An agreement among the Reporting Persons with respect to the filing of this statement is attached hereto as Exhibit 1.
Item 4. | Purpose of Transaction. |
Item 4 is supplemented as follows:
Item 5(c) of this Amendment No. 39 to Schedule 13D is incorporated herein by reference, and such sales were made for estate planning and charitable funding purposes.
Item 5. | Interest in Securities of the Issuer. |
(a) The responses of the Reporting Persons to Rows (11) through (13) of the cover pages of this Amendment No. 39 are incorporated herein by reference, as of September 2, 2020. As of September 2, 2020, the
Reporting Persons beneficially owned an aggregate of 44,310,021 shares of Common Stock, representing approximately 15.9% of the outstanding shares, as determined in accordance with Rule 13d-3 (based on 277,829,273 shares of Common Stock outstanding
as of May 29, 2020, as reported in the Company’s Quarterly Report on Form 10-Q filed with the SEC on June 3, 2020). Additional details are set forth below.
Person | Number of Shares | Notes | |||
Leslie H. Wexner (“Mr. Wexner”) | 44,306,599 | (1)(2)(3) | |||
Abigail S. Wexner (“Mrs. Wexner”) | 13,567,970 | (4) |
(1) | Includes 692,436 shares issuable to Mr. Wexner within 60 days following September 2, 2020, upon the exercise or vesting of outstanding stock awards. |
(2) | Includes 1,953,045 shares held in the Company’s Savings and Retirement Plan (as of August 31, 2020), over which Mr. Wexner has investment but not voting power. |
(3) | Includes: 127,567 shares held by The Linden East Trust; 7,483,845 shares held by The Linden West Trust; 2,081,741 shares held by The Wexner Family Charitable Fund (a not-for-profit corporation qualified under Internal Revenue Code
Section 501(c)(3)); 191,515 shares held by The Beech Trust; and 0 shares held by The Wexner Children’s Trust II. Mr. Wexner shares voting and investment power with Mrs. Wexner with respect to shares held by The Linden East Trust, The Wexner
Family Charitable Fund and The Beech Trust, and shares voting and investment power with Dennis Hersch with respect to the shares held by The Linden East Trust, The Linden West Trust, and The Wexner Children’s Trust II. Includes 4,892,608
shares held by the Wexner Personal Holdings Corporation, of which Mr. Wexner is the sole stockholder, director and officer. Includes 11,167,147 shares directly owned by Mrs. Wexner, as to which Mr. Wexner may be deemed to share voting and
investment power. Includes 15,716,695 shares directly owned by Mr. Wexner. |
(4) | Includes: 127,567 shares held by The Linden East Trust; 2,081,741 shares held by The Wexner Family Charitable Fund; and 191,515 shares held by The Beech Trust. Mrs. Wexner shares voting and investment power with Mr. Wexner with respect
to shares held by The Linden East Trust, The Wexner Family Charitable Fund and The Beech Trust, and shares voting and investment power with Dennis Hersch with respect to shares held by The Linden East Trust. Includes 11,167,147 shares
directly owned by Mrs. Wexner. Excludes 30,738,629 shares beneficially owned by Mr. Wexner as to which Mrs. Wexner disclaims beneficial ownership. |
(b) The responses of the Reporting Persons to (i) Rows (7) through (10) of the cover pages of this Amendment No. 39 and (ii) Item 5(a) hereof are incorporated herein by reference, as of the September 2, 2020.

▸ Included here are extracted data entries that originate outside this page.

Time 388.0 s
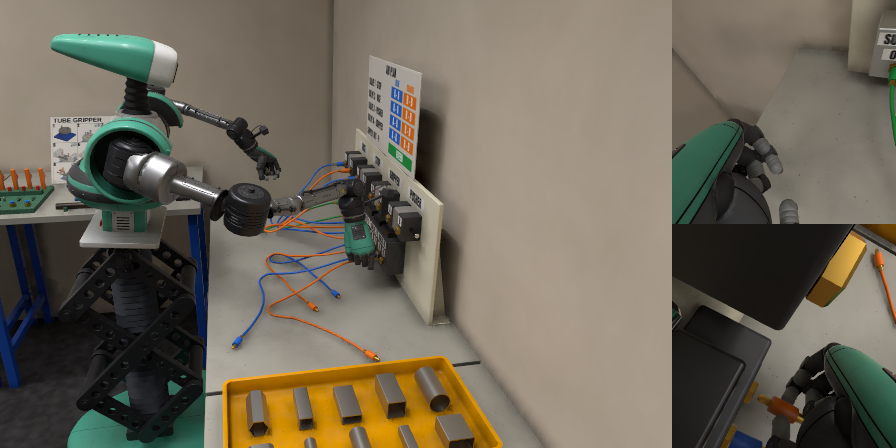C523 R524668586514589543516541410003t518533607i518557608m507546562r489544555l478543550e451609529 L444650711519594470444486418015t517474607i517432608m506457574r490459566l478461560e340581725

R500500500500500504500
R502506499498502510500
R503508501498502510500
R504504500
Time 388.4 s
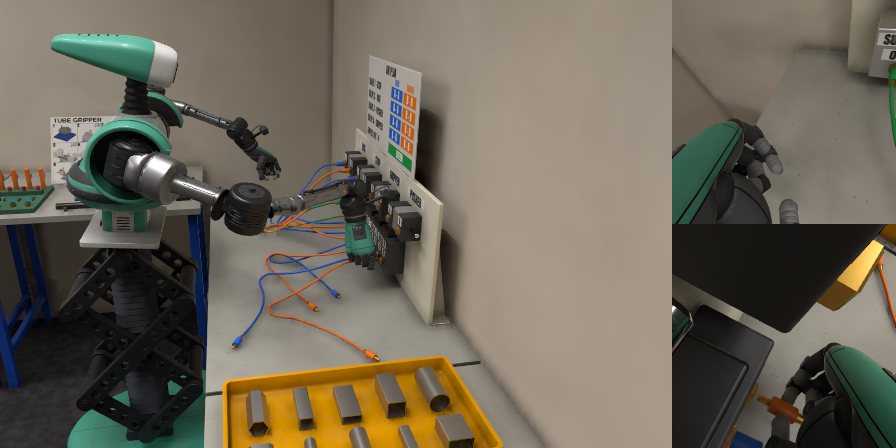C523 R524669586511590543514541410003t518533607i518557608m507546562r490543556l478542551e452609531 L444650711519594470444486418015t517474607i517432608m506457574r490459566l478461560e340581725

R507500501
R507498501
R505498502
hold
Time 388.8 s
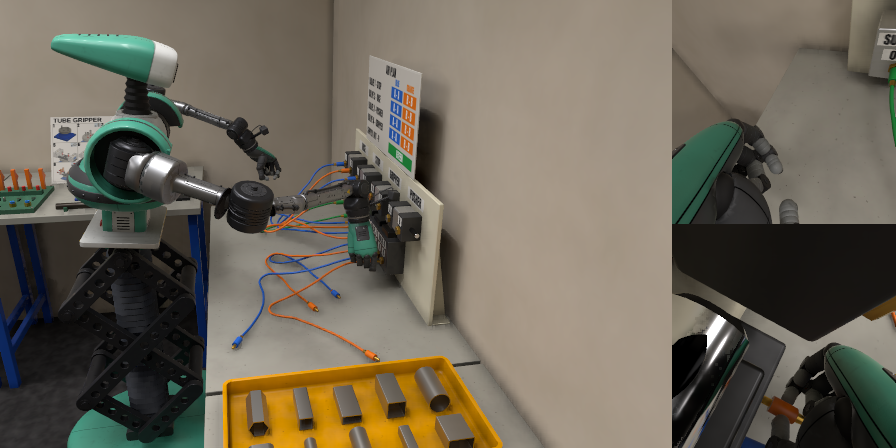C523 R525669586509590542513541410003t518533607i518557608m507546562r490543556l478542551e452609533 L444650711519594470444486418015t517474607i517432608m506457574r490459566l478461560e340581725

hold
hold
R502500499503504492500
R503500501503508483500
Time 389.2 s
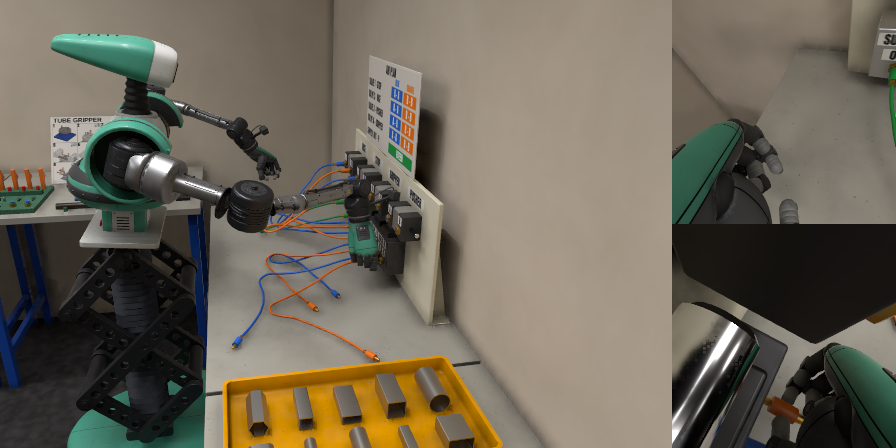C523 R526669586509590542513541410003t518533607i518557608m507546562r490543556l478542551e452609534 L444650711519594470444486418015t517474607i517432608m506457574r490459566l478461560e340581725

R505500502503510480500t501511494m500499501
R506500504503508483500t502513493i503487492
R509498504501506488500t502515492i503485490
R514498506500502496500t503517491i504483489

(c) In addition to the transaction described in Item 6 of this Amendment No. 39 (which is hereby incorporated herein by reference), during the past 60 days the Reporting Persons effected the following
transaction in the Common Stock:
Date of Transaction | Amount of Securities | Price per Share | Where and How Effected | |
The Wexner Children’s Trust II | 08/25/2020 | 2,000,000 shares | $29.70 | sale to broker-dealer |
The Linden West Trust | 08/25/2020 | 1,000,000 shares | $29.70 | sale to broker-dealer |
The Wexner Family Charitable Fund | 08/25/2020 | 1,000,000 shares | $29.70 | sale to broker-dealer |
(d), (e): Not Applicable
Item 6. | Contracts, Arrangements, Understandings or Relationships With Respect to Securities of the Issuer. |
Item 6 is supplemented as follows:
On August 25, 2020, Leslie H. Wexner transferred 2,000,000 shares of Common Stock to The Wexner Children’s Trust II without consideration in exchange.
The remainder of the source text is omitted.